Dicen que el éxito de Mad Men proviene de su ambientación prodigiosa, su refinada crueldad, su reflejo del mundillo publicitario y su soberbio retrato de época, pero creo que esto también es lo de menos. Estandarte y epítome de los felices sesenta (cuando Lucky Strike todavía vendía tos con sabor a tabaco en lugar de un atajo al enfisema), Mad Men simboliza el canibalismo esencial del sistema capitalista: la agencia Sterling & Cooper siempre empieza por vender su alma al diablo. Ante lerdos fabricantes de margarina, ante propietarios de compañías aéreas, ante odiosos hoteleros y millonarios japoneses desconfiados, lo primero que hacen Don Draper y sus muchachos es un anuncio de sí mismos, un estriptís ético, un triple salto mortal en que demuestran lo bajo que pueden caer para arrastrarse a lo más alto.

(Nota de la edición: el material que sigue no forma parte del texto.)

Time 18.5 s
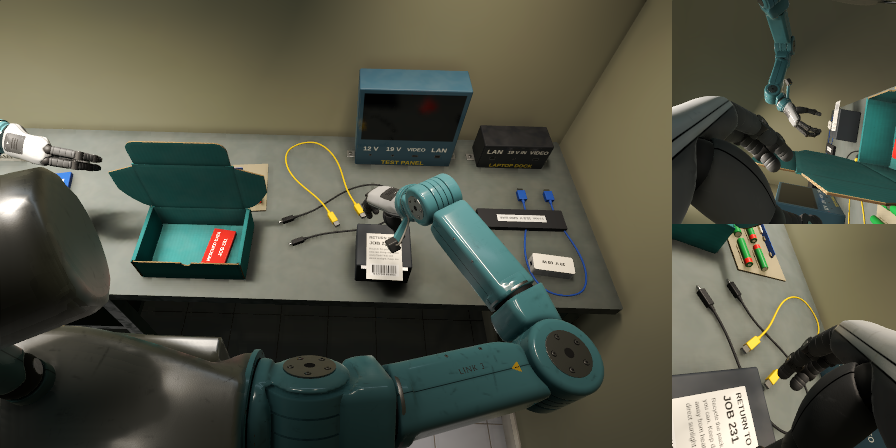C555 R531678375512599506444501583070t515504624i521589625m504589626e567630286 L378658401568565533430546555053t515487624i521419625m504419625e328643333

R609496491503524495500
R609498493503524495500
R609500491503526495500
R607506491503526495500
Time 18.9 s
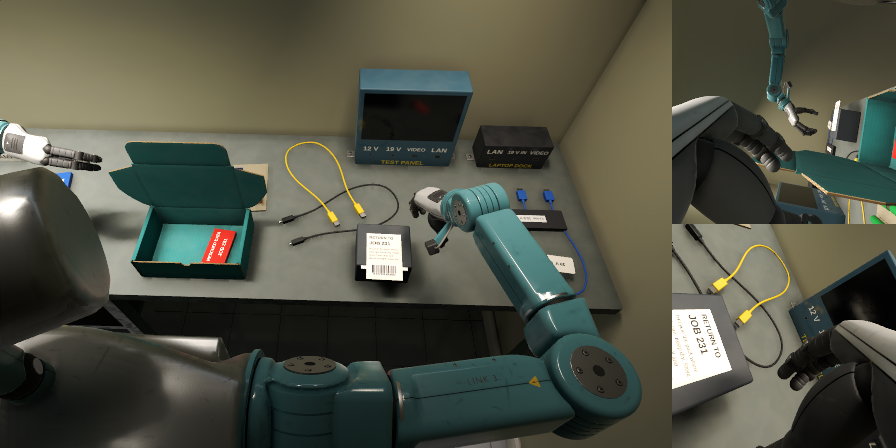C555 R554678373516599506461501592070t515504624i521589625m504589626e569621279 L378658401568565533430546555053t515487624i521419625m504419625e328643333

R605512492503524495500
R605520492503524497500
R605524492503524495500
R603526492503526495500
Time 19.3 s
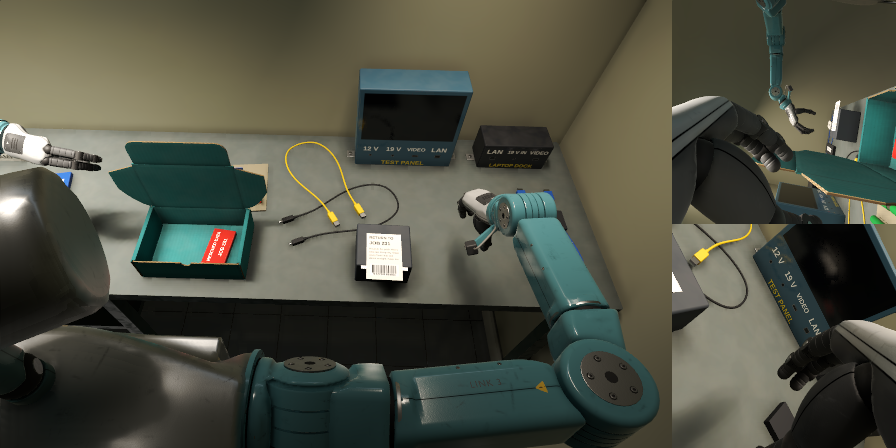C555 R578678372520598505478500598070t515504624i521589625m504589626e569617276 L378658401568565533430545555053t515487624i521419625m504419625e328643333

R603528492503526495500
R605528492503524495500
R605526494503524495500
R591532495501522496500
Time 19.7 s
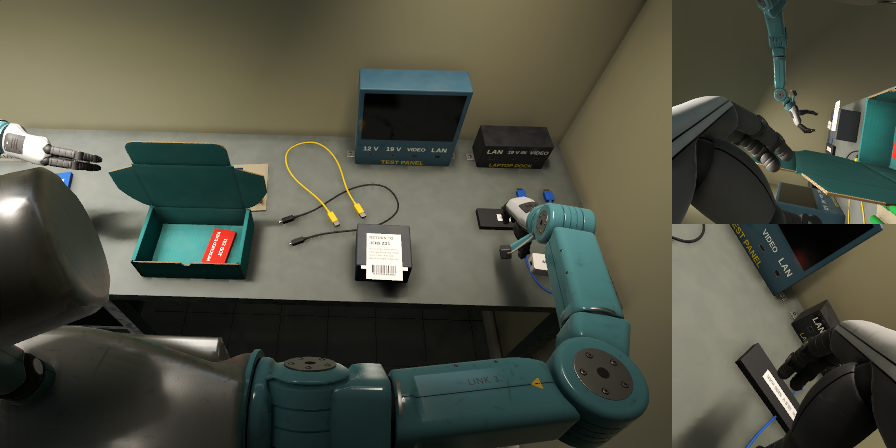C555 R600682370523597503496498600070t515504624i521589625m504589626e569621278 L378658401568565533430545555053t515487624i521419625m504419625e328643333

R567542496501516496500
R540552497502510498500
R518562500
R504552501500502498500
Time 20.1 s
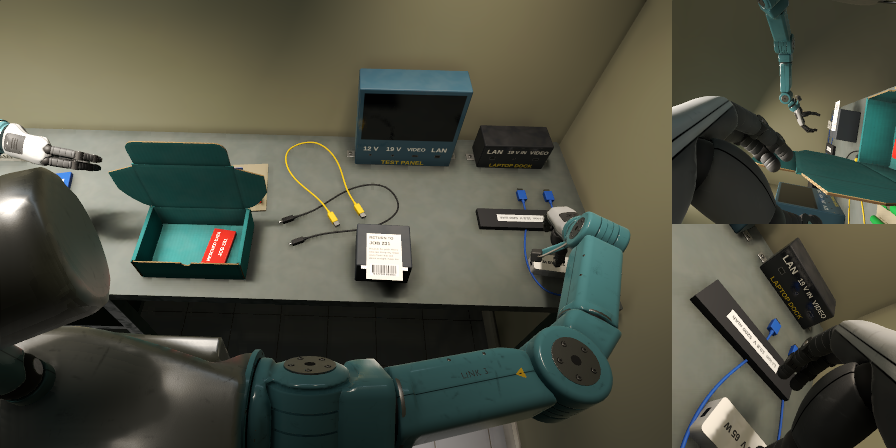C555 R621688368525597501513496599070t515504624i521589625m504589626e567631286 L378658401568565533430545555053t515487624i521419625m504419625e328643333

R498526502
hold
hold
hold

Ahora que la campaña finaliza, su protagonista se encuentra al borde de esa definitiva elipsis que amenaza a los grandes actores condenados a triunfar seis o siete años seguidos antes de acabar abandonados en la cuneta. Le ocurrió a Michael Chiklis, que prestó su físico de garrapata calva a la energía alucinante de Vic Mackey; le ocurrió a Bryan Cranston, desarbolado tras su maligna encarnación de Walter White; le ocurrió a James Gandolfini, que fue a morir a Roma como atraído a la última emboscada de Tony Soprano. Jon Hamm acaba de salir de una cura de desintoxicación alcohólica por tomarse demasiado a pecho su ración ficticia de martinis e intenta retomar su trayectoria de actor secundario junto a su novia de toda la vida, Jennifer Westfeld, su perra Cora y un largo rosario de fracasos. "Yo no soy Don Draper" dice en cada entrevista, igual que Sánchez Dragó lleva una camiseta donde reza: "Yo no soy Dragó". No obstante, por un momento, cuando se comparan ambas biografías, parece que Draper y Hamm se parecen más de lo que ellos quisieran: uno fue vendedor puerta a puerta antes de que Sterling lo reclutara; otro fue camarero, actor en paro y encargado del atrezzo en películas porno. La estela de Don Draper, cuya silueta está cayendo de un rascacielos desde los títulos de crédito, lo perseguirá toda la vida, desde el momento en que se puso la gomina, los zapatos caros, y se ajustó la sonrisa hipócrita y la corbata de seda. Tiene razón Jon Hamm: él no es Don Draper, ese perfecto Don Juan yanqui que aseguraba que el amor era una palabra que habían inventado los publicistas para vender medias. De hecho, nadie quiere ser Don Draper. Ni siquiera Don Draper.